在预测完还要进行最后一非极大抑制和解码，获得预测结果。
解码：

    R = rpn_results[0][:, 2:]
        # print(len(R))
        R[:, 0] = np.array(np.round(R[:, 0] * width / self.config.rpn_stride), dtype=np.int32)
        R[:, 1] = np.array(np.round(R[:, 1] * height / self.config.rpn_stride), dtype=np.int32)
        R[:, 2] = np.array(np.round(R[:, 2] * width / self.config.rpn_stride), dtype=np.int32)
        R[:, 3] = np.array(np.round(R[:, 3] * height / self.config.rpn_stride), dtype=np.int32)

        R[:, 2] -= R[:, 0]
        R[:, 3] -= R[:, 1]
        base_layer = preds[2]

        delete_line = []
        for i, r in enumerate(R):
            if r[2] < 1 or r[3] < 1:
                delete_line.append(i)
        R = np.delete(R, delete_line, axis=0)

        bboxes = []
        probs = []
        labels = []
        for jk in range(R.shape[0] // self.config.num_rois + 1):
            ROIs = np.expand_dims(R[self.config.num_rois * jk:self.config.num_rois * (jk + 1), :], axis=0)

            if ROIs.shape[1] == 0:
                break
            # print(R.shape[0] // self.config.num_rois)
            if jk == R.shape[0] // self.config.num_rois:
                # pad R
                curr_shape = ROIs.shape
                target_shape = (curr_shape[0], self.config.num_rois, curr_shape[2])
                ROIs_padded = np.zeros(target_shape).astype(ROIs.dtype)
                ROIs_padded[:, :curr_shape[1], :] = ROIs
                print( ROIs[0, 0, :])
                ROIs_padded[0, curr_shape[1]:, :] = ROIs[0, 0, :]
                ROIs = ROIs_padded

            [P_cls, P_regr] = self.model_classifier.predict([base_layer, ROIs])

            for ii in range(P_cls.shape[1]):
                if np.max(P_cls[0, ii, :-1]) < self.confidence:
                    continue

                label = np.argmax(P_cls[0, ii, :-1])

                (x, y, w, h) = ROIs[0, ii, :]

                cls_num = np.argmax(P_cls[0, ii, :-1])

                (tx, ty, tw, th) = P_regr[0, ii, 4 * cls_num:4 * (cls_num + 1)]
                tx /= self.config.classifier_regr_std[0]
                ty /= self.config.classifier_regr_std[1]
                tw /= self.config.classifier_regr_std[2]
                th /= self.config.classifier_regr_std[3]
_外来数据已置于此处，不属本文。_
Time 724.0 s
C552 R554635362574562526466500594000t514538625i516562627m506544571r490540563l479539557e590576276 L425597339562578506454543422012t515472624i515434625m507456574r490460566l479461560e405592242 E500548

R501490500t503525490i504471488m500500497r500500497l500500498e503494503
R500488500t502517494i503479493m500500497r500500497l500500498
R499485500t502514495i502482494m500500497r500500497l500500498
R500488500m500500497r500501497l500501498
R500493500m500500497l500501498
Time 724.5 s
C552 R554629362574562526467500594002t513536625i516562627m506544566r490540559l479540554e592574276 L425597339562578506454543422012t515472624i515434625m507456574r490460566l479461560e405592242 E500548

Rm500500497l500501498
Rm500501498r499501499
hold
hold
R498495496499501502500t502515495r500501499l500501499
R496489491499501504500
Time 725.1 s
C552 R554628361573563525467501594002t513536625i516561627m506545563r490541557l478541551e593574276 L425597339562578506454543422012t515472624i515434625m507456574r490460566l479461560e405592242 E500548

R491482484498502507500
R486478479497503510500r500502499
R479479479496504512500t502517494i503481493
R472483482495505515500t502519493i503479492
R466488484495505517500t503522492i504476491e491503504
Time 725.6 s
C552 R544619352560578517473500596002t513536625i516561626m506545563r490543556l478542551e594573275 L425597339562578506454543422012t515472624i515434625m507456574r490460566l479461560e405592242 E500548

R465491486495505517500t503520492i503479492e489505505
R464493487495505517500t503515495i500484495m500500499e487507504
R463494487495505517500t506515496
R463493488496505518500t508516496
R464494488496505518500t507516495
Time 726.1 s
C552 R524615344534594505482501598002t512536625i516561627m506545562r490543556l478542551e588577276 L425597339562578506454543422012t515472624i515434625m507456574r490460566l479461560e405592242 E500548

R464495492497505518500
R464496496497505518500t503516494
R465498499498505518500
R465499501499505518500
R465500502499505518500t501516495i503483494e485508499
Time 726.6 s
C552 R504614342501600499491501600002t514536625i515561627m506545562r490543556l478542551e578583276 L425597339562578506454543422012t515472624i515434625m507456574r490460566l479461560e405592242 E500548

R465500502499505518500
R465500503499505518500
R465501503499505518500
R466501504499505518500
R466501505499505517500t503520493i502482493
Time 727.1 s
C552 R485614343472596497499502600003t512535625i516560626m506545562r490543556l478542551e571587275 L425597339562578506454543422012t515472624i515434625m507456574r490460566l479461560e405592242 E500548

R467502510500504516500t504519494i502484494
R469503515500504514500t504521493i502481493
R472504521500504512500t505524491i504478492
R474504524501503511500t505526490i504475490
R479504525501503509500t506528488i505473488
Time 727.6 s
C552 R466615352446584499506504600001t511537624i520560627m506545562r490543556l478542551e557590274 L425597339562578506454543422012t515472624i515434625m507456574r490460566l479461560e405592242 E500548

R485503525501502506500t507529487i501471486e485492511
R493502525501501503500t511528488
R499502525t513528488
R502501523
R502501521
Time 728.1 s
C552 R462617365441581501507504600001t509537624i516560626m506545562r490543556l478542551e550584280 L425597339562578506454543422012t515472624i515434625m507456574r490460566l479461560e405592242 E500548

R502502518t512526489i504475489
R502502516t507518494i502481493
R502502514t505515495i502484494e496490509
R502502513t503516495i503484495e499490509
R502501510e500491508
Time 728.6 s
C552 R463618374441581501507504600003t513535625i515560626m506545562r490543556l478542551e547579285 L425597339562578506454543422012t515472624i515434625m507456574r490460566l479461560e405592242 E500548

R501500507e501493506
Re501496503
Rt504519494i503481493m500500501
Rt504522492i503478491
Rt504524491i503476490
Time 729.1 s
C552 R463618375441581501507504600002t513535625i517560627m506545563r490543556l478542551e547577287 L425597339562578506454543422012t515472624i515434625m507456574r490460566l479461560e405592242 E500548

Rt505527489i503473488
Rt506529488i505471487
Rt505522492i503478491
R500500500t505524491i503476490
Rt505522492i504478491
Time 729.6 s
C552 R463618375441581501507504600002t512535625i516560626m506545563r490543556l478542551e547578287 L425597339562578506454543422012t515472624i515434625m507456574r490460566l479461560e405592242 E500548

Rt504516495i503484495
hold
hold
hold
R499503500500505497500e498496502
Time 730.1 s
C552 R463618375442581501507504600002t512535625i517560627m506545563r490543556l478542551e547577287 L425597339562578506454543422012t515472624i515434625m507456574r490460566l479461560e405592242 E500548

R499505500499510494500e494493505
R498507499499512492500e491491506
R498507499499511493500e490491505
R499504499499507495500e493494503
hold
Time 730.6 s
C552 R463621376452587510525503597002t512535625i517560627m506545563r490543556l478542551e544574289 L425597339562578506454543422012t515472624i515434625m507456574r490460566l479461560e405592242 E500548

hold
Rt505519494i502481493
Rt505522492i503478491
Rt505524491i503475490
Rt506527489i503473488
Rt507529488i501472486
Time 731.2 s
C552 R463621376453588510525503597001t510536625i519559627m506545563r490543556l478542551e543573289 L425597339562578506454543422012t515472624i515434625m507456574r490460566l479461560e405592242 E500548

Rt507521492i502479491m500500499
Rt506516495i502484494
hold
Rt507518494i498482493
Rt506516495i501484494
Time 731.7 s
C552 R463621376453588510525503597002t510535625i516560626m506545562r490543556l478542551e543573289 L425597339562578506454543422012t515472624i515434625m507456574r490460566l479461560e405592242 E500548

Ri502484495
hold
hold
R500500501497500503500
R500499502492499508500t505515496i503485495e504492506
                cx = x + w / 2.
                cy = y + h / 2.
                cx1 = tx * w + cx
                cy1 = ty * h + cy
                w1 = math.exp(tw) * w
                h1 = math.exp(th) * h

                x1 = cx1 - w1 / 2.
                y1 = cy1 - h1 / 2.

                x2 = cx1 + w1 / 2
                y2 = cy1 + h1 / 2

                x1 = int(round(x1))
                y1 = int(round(y1))
                x2 = int(round(x2))
                y2 = int(round(y2))

                bboxes.append([x1, y1, x2, y2])
                probs.append(np.max(P_cls[0, ii, :-1]))
                labels.append(label)

        if len(bboxes) == 0:
            return old_image

        # 筛选出其中得分高于confidence的框
        labels = np.array(labels)
        probs = np.array(probs)
        boxes = np.array(bboxes, dtype=np.float32)
        boxes[:, 0] = boxes[:, 0] * self.config.rpn_stride / width
        boxes[:, 1] = boxes[:, 1] * self.config.rpn_stride / height
        boxes[:, 2] = boxes[:, 2] * self.config.rpn_stride / width
        boxes[:, 3] = boxes[:, 3] * self.config.rpn_stride / height
        results = np.array(
            self.bbox_util.nms_for_out(np.array(labels), np.array(probs), np.array(boxes), self.num_classes - 1, 0.4))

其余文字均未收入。